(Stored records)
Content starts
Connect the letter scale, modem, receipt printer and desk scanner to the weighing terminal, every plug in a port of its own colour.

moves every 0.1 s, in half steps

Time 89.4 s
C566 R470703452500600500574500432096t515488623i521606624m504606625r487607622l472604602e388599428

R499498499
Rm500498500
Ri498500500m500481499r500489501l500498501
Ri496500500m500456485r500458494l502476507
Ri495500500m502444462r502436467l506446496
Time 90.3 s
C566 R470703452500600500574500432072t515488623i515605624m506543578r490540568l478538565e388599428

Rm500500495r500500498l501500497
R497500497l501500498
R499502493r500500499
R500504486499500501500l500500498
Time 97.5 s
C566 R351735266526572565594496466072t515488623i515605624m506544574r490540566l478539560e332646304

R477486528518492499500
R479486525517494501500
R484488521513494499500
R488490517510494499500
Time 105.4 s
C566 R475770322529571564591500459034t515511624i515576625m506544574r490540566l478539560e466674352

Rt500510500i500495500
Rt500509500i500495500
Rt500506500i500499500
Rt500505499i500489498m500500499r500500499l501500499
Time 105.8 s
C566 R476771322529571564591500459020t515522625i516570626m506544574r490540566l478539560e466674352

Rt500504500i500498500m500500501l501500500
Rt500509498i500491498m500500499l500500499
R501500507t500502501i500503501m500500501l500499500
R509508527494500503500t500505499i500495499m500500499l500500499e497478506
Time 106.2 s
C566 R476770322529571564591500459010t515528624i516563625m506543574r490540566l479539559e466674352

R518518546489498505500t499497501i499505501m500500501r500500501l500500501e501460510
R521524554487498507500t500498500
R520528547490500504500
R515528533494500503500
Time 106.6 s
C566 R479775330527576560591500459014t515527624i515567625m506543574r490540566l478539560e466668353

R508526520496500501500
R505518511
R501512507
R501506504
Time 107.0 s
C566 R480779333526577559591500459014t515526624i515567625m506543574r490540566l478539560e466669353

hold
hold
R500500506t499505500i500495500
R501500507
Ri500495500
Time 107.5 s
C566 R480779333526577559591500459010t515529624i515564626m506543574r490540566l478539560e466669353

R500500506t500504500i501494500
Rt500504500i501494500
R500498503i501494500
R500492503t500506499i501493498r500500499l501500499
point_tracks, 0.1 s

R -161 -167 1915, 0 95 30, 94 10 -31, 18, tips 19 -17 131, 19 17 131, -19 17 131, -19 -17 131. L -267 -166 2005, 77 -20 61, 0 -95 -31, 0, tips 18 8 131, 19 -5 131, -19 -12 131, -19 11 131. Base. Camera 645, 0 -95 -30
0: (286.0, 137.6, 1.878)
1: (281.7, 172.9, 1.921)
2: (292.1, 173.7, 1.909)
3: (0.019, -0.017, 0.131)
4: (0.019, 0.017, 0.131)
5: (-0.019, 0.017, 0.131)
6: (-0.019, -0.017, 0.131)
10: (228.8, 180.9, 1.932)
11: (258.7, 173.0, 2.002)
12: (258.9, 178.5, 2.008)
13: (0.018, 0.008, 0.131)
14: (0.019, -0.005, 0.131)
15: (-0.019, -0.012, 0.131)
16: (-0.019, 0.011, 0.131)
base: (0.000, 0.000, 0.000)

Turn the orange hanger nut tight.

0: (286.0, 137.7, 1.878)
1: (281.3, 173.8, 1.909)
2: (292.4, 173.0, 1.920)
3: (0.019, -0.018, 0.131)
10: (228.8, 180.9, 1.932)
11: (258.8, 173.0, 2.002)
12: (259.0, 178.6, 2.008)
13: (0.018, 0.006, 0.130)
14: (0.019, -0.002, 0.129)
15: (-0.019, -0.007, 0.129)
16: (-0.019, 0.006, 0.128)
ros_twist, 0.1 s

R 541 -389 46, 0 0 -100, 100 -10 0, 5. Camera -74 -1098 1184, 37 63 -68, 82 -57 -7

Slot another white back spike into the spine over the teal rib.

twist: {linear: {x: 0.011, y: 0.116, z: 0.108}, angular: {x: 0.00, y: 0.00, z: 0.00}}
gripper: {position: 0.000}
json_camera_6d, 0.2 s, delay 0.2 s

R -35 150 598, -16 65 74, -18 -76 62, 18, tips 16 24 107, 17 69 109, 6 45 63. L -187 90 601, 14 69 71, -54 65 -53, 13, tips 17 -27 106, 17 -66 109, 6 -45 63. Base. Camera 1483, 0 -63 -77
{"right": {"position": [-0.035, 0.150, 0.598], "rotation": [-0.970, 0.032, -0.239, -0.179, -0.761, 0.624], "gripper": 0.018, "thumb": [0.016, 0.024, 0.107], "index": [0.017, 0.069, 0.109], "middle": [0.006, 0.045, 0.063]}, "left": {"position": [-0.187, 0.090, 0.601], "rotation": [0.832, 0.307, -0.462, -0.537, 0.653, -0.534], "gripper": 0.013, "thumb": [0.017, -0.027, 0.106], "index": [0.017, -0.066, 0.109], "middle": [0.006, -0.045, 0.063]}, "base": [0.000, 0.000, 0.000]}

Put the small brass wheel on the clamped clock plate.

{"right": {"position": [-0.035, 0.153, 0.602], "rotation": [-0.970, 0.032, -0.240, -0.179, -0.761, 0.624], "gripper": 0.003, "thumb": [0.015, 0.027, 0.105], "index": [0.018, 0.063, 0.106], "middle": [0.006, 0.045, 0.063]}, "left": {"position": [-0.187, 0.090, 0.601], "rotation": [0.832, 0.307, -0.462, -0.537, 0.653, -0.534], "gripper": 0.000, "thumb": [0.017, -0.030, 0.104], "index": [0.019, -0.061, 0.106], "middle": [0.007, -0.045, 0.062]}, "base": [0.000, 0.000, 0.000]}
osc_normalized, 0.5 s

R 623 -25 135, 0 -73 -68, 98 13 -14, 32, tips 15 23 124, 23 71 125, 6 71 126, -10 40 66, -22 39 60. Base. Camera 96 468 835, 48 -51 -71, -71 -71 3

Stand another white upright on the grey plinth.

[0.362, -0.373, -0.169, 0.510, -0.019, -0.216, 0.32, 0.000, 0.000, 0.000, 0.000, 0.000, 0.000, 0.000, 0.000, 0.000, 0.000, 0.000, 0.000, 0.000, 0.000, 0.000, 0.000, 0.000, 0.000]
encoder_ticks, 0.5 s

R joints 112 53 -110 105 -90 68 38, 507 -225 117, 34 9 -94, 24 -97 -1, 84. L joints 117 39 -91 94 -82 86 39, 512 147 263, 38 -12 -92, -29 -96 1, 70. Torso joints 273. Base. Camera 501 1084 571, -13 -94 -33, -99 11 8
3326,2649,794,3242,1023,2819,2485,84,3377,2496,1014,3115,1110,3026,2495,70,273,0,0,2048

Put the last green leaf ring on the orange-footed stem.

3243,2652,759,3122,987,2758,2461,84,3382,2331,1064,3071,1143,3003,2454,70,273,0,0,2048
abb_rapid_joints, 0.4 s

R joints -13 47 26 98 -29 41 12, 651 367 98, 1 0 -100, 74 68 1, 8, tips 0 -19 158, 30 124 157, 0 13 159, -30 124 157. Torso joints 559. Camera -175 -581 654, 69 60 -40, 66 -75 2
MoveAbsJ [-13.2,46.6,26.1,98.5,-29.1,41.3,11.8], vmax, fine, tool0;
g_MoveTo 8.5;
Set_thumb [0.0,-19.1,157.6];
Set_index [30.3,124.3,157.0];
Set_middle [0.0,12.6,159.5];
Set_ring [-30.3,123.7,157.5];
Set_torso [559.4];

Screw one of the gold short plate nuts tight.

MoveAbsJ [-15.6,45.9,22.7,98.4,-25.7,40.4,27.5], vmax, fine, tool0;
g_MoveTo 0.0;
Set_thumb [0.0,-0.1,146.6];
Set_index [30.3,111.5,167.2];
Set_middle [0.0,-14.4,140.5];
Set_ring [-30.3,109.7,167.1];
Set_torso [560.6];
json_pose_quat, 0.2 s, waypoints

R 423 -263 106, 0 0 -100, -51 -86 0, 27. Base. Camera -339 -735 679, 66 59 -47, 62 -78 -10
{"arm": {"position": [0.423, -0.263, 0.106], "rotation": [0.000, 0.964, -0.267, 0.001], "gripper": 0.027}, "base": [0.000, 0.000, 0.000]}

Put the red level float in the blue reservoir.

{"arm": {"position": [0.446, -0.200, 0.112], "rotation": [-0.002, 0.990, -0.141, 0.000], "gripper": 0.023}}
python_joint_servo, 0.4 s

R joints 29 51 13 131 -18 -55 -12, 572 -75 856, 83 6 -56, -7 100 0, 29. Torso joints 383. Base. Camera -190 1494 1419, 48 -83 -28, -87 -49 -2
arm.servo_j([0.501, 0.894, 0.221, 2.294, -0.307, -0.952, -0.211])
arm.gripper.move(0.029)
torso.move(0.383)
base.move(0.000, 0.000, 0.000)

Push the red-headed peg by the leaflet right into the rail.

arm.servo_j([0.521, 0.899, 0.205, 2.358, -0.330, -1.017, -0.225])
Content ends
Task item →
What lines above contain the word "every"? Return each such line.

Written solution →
Connect the letter scale, modem, receipt printer and desk scanner to the weighing terminal, every plug in a port of its own colour.
moves every 0.1 s, in half steps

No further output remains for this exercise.